Korea’s research and development projects have fallen short of attaining efficient outcome compared to the money spent on them, an expert said. It requires a comprehensive improvement by, for instance, working out long-term R&D policy and changing agencies that educate and manage them, he added.
“The government’s R&D budget can hardly be said as small compared with the nation’s economic size,” said Sung Seung-yong, director of Wide River Institute of Immunology of Seoul National University. “But the results have been meager so far. Agencies that control state budget and systems have to make more effort.”
He made these and other points at a symposium to commemorate the release of “The report of Korean medical research achievement 2015” at Yonsei Cancer Hospital 연세암병원 under the auspices of National Academy of Medicine of Korea(NAMK)대한민국의학한림원 Wednesday.
According to Sung, Korea’s R&D budget a year totaled 63 trillion won ($55.8 billion) in 2014 -- 48 trillion won from the private sector and 15 trillion won from the government and public resources.
The amount accounts for 4.29 percent of the gross domestic product, higher than Japan’s 3.59 percent, Germany’s 2.9 percent, France’s 2.26 percent, the U.K.’s 1.7 percent, China’s 2.05 percent and the U.S.’s 2.74 percent (as of 2013).
Korea has also shown the highest average growth rate of annual R&D spending from 2008 to 2014 except for China.
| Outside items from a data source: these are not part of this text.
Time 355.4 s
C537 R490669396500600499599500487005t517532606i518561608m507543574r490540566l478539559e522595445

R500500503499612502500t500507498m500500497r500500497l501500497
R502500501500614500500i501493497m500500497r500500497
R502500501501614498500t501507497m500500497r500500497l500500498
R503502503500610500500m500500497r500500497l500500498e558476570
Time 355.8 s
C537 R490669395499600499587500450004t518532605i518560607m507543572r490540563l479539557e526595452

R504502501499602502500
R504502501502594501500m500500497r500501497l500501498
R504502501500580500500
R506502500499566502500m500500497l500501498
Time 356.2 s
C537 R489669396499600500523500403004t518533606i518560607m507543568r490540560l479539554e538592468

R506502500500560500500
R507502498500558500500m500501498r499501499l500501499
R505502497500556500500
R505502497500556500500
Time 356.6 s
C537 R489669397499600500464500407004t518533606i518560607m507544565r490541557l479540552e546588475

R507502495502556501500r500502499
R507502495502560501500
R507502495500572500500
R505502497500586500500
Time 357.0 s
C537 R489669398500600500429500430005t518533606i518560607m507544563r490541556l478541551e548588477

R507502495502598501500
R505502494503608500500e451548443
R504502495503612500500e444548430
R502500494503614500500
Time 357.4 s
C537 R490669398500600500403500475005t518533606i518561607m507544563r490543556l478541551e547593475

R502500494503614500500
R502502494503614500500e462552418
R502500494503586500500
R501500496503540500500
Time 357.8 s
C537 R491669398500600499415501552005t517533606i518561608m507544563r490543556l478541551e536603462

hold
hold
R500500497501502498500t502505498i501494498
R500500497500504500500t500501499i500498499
Sung pointed out, however, the Korean R&D projects’ cost-effectiveness remains low.
The number of papers published in international journals such as Cell, Nature, and Science, from 2014 to 2016, was a mere 134, a fractional 7.3 percent of those released by the United Kingdom, which spent far less money on R&D than Korea. It means the R&D investment cost per paper published in these journals was sharply higher than that in advanced countries.
The number of newly developed drugs approved by the Ministry of Food and Drug Safety (MFDS)식품의약품안전처 also stood at only 29 from 1999 to 2017, compared with 41 new drugs approved by the U.S. Food and Drug Administration(FDA) 미국 FDA in 2014 alone.
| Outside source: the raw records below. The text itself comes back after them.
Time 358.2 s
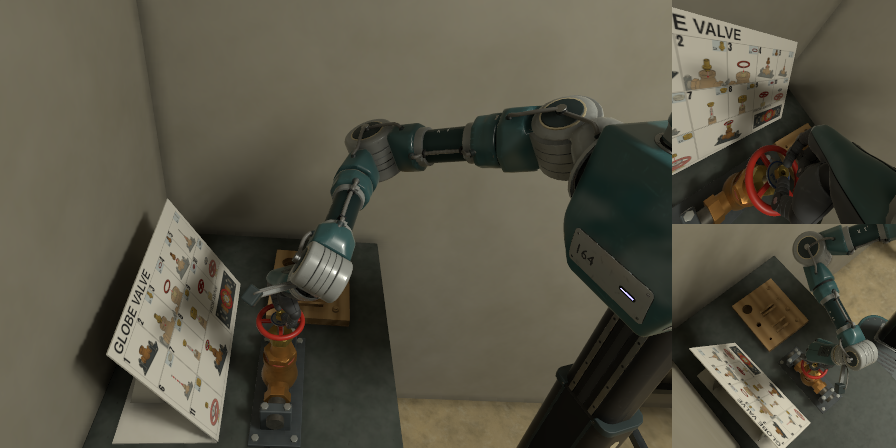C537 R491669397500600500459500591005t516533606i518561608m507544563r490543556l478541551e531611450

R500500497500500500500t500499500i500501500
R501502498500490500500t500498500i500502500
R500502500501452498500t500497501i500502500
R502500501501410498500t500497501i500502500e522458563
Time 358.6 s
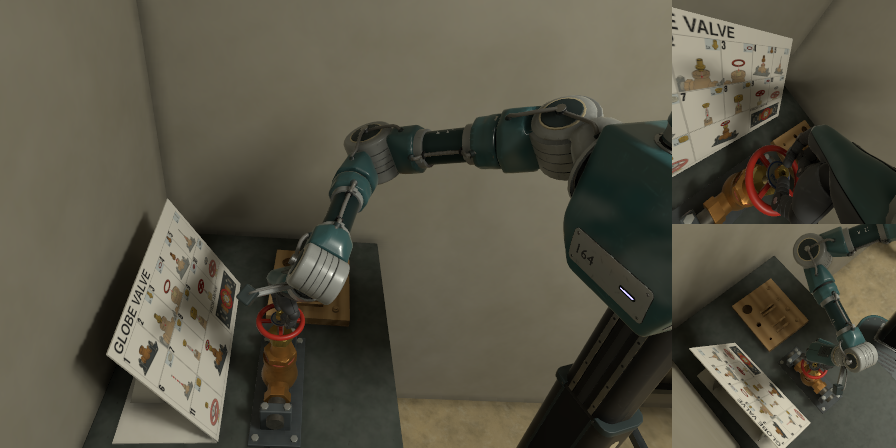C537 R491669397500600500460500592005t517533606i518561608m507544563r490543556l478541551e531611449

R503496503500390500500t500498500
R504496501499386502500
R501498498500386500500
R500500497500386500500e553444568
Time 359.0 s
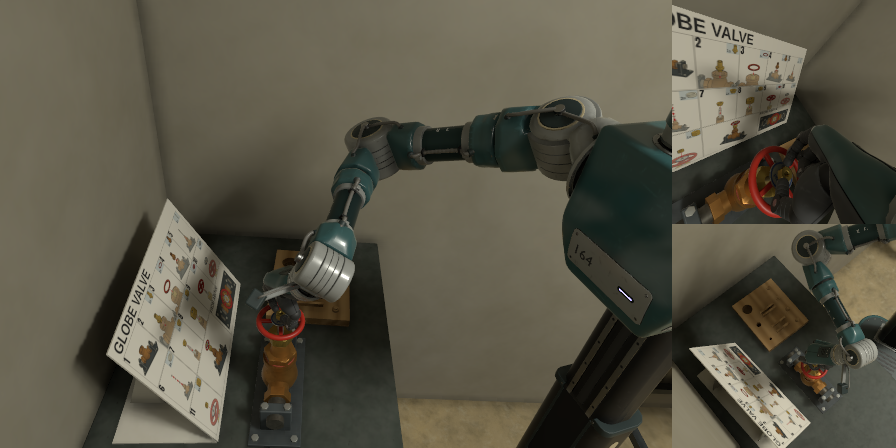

“The government spent 1.4 trillion won on bio R&D, but I doubt whether the research results provide benefits to people,” Sung said. “The biggest problem is the research results aren’t connected to businesses.”
“Securing R&D workforces is another serious problem,” he said. “Doctors and life scientists have to cooperate for biological research, but the relationship isn’t going well. And many young researchers gave up research or went abroad and didn’t come back because of excessive adherence to short-term performance and the lack of independent research atmosphere.”
Sung noted it is necessary to make long-term R&D policy for researchers to produce results steadily.
“The government needs to work out support formula in keeping with researchers’ life cycles, and create a system to provide extensive aids on the selected workforce,” he said. “It has to protect talented researchers who can produce outcomes.”
Also needed is selecting and simplifying agencies that manage bio R&D, he stressed.
“Different government ministries are now separately managing bio R&D projects according to their stages,” Sung pointed out. “They began interagency project 10 years ago and had managed to tear down ministerial walls somewhat, but still have a long way to go. The government should allocate projects to related ministries to make their planning, outcome distribution and evaluation is made in total cycles, while the Ministry of Science and ICT(MSIT)과학기술정보통신부 controls overall procedures.”